Building graphs with Japanese vocabulary and kanji

This post is a quick and dirty exploration of an aspect of my Japanese learning. The gist behind it is the following: I use a flashcard software called Anki to guide my learning. I use two decks for learning Japanese: one contains my vocabulary and is recognition only, while the other contains my kanji cards and forces me to write the Japanese characters and remember their structure.

In this post, I use the data from both decks combined to create a graph of how the information for a given learning day is connected.

Simple text exploration of the data

In [24]:
# necessary imports
from pylab import *
%matplotlib inline
In [25]:
from IPython.html.widgets import interact

Firts, let's read the raw text files containing the data from my decks. jp-kanji contains the kanji I have reviewed today, while jp-vocab contains all the words that I have in my Japanese vocabulary deck.

In [26]:
kanji = genfromtxt('files/kanji.csv', dtype=np.str, usecols=0, delimiter=',')
In [27]:
myvocab = genfromtxt('files/jp_vocab.csv', dtype=np.str, usecols=0, delimiter=',')

The characters I have read so far are encoded using UTF-8. To work with them, I'm converting them to Python unicode.

In [28]:
from codecs import decode
kanji = [decode(k, 'utf-8') for k in kanji]
myvocab = [decode(w, 'utf-8') for w in myvocab]
In [29]:
for k in kanji:
    print k, 
淡 貯 腹 妃 翁 葬 鉄 賀 委 屈 漏 穏 料 庸 累 酌 糾 陵 星 斜 斉 沈 尾 展 雰

Let's now write a function that filters my vocabulary list according to whether a given kanji is present in a word or not.

In [30]:
def get_associated_vocab(kanji):
    return filter(lambda s: kanji in s, myvocab)
In [31]:
words = get_associated_vocab(kanji[1])
for w in words:
    print w,

We can explore this interactively using the IPython notebook tool interact:

In [32]:
def print_my_vocab(kanji_char):
    words = get_associated_vocab(kanji_char)
    print "You selected character " + kanji_char
    if len(words) != 0:
        print "Matches in your vocabulary found!"
        for w in words:
            print w
    else: 
        print "No match in your vocabulary"
In [33]:
interact(lambda ind: print_my_vocab(kanji[ind]),
         ind=(0, len(kanji) - 1))
You selected character 料
Matches in your vocabulary found!
料理
晩御飯 は 日本 料理 レストランで食べました。
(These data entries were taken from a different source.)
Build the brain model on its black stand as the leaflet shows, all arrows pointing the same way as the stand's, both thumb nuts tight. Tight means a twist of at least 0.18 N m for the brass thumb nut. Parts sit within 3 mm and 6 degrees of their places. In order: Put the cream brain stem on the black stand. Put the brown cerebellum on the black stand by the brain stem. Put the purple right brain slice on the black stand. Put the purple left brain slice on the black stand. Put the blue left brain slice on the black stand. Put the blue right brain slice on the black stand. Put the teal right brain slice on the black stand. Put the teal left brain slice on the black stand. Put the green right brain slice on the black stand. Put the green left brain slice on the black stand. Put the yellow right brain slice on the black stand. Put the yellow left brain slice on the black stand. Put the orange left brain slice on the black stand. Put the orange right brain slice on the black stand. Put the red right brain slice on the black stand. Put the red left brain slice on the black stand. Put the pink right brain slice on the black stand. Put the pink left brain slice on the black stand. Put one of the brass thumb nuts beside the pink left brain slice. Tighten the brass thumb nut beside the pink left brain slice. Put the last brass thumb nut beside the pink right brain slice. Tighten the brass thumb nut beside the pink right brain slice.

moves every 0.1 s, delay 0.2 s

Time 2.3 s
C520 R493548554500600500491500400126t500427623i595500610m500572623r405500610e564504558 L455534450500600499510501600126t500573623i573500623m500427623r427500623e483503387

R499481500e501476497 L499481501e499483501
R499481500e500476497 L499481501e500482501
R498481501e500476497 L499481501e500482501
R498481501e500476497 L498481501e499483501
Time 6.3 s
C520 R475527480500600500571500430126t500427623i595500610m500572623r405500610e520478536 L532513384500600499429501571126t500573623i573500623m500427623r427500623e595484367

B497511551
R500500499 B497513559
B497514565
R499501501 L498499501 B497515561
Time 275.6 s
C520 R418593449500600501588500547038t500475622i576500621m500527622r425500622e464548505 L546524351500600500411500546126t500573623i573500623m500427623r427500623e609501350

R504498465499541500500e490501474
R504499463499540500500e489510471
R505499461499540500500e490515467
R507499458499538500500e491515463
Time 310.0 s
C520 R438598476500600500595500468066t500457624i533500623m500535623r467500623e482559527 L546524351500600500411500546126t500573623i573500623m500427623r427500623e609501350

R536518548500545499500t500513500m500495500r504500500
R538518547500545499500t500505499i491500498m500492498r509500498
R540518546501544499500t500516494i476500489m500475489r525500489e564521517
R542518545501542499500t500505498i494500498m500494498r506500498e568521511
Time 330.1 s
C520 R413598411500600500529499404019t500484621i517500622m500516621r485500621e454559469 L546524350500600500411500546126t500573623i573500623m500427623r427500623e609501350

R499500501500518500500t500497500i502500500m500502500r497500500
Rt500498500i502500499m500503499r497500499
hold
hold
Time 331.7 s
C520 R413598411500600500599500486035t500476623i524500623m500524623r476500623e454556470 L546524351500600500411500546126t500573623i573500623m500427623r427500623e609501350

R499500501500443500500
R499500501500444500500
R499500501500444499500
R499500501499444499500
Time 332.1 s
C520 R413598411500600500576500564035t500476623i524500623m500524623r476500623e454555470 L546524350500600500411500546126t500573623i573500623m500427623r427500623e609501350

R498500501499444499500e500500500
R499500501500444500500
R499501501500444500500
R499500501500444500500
おいしかったお好み焼き食べました。<br><br>
材料
小麦粉はケーキの主な材料だ。
食料品
給料
Out[33]:
<function __main__.<lambda>>

Graphical exploration using NetworkX

NetworkX is a toolkit for the study of networks, written in Python. Inspired by this example from the gallery, we can leverage its graphical tools to visualize the data I have analyzed so far.

My aim here is to make a plot with all the kanji reviewed today and link them to their associated vocabulary.

While writing this post, I encountered some problems with the display of Japanese characters. It turns out that this was due to my matplotlib installation and its fonts, that didn't support Japanese characters. I have solved this problem by copying one of my Japanese system fonts within the matplotlib fonts directory located, in my case, at C:\Python27\Lib\site-packages\matplotlib\mpl-data\fonts. A helpful link in this process was http://stackoverflow.com/questions/23197124/display-non-ascii-japanese-characters-in-pandas-plot-legend.

In [34]:
import networkx as nx

Below is a simple test graph that shows how to display a node labelled with a Japanese character.

In [35]:
G = nx.Graph()
G.add_node(u"車")
nx.draw_networkx(G, font_family='Aozora Mincho')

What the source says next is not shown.